Charles Péguy, Oeuvres en prose, 1909-1914, Clio, Dialogue de l'Histoire et de l'âme païenne, édition établie et annotée par Marcel Péguy, NRF, Bibliothèque de la Pléiade.
"Mourir, dans Homère, c'est emplir sa destinée de mortel, ou c'est emplir la destinée d'un mortel. "Si tu meurs, dit Agamemnon à Ménélas (IV, 170) et que tu emplisse le destin de ta vie". Mourir, dans Homère, dans les tragiques, c'est accomplir le destin de sa vie. C'est en un certain sens et en somme un accomplissement, et le résultat en est tout de même une sorte de plénitude. C'est notamment de cet emplissement, de cet accomplissement, de cette plénitude que les dieux manquent.
Les dieux manquent de ce couronnement qu'est enfin la mort.
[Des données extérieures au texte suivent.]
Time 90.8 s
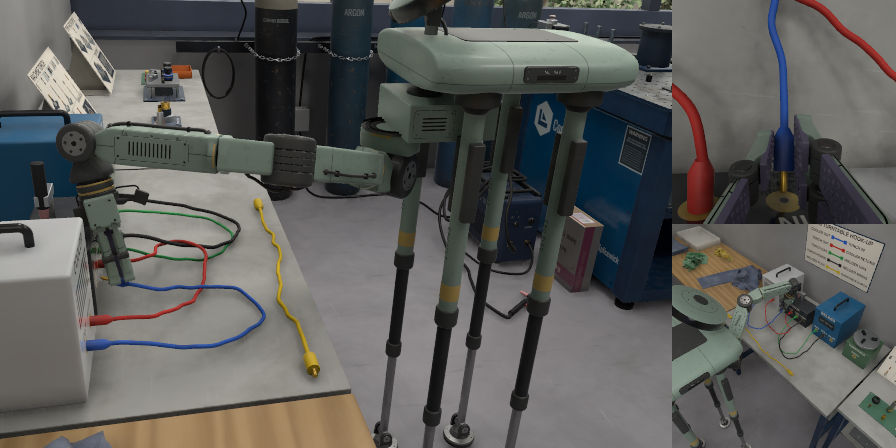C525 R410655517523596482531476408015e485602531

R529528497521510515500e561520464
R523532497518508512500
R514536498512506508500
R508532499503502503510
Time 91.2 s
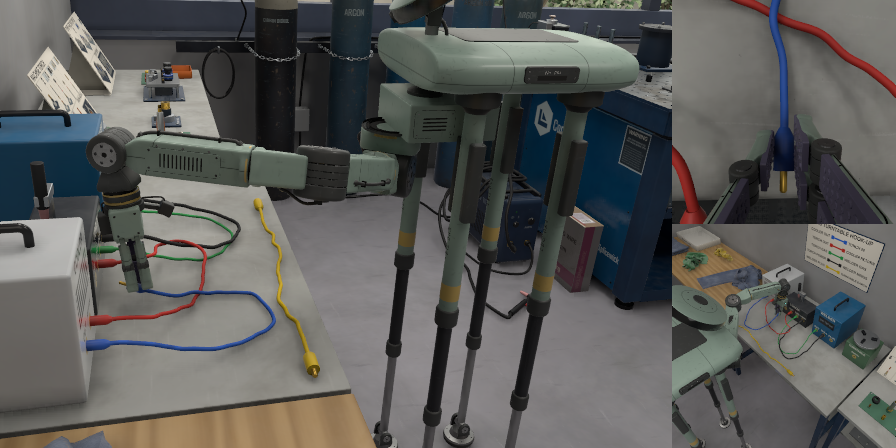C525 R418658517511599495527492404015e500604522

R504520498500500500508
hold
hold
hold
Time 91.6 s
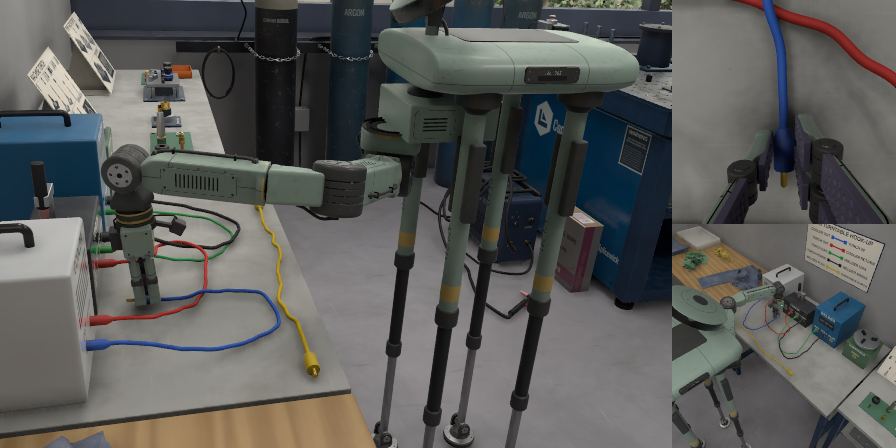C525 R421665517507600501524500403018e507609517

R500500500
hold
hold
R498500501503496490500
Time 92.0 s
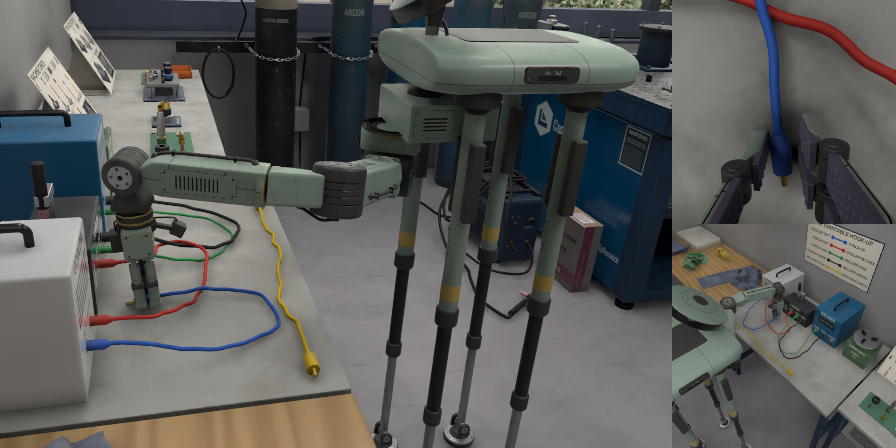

Et de cette consécration. Ils manquent de cette consécration qu'est la misère. (Notamment la misère de l'hôte, la misère du suppliant, la misère de l'errant et de l'aveugle, la misère d'Homère, la misère d'Œdipe.) Ils manquent de cette consécration qu'est le risque.
Car ils ne risquent même rien de tout cela. Ils sont assurés de ne pas risquer la mort, risquer la misère, risquer le risque même. Ils sont assurés de ne jamais pouvoir prétendre à cette triple grandeur.
Au fond, pour Homère, pour les tragiques, pour tout le monde antique ils ne sont pas finis. Ils manquent d'un emplissement, du seul accomplissement, de la seule plénitude. Ils ont un destin qui ne s'emplit pas.
En somme pour le monde antique, pour tout le monde antique et jusque dans Platon en un certain sens, et qu'ils se le soient avoués ou non, ou plus ou moins, les dieux ne sont pas pleins, et l'homme est plein."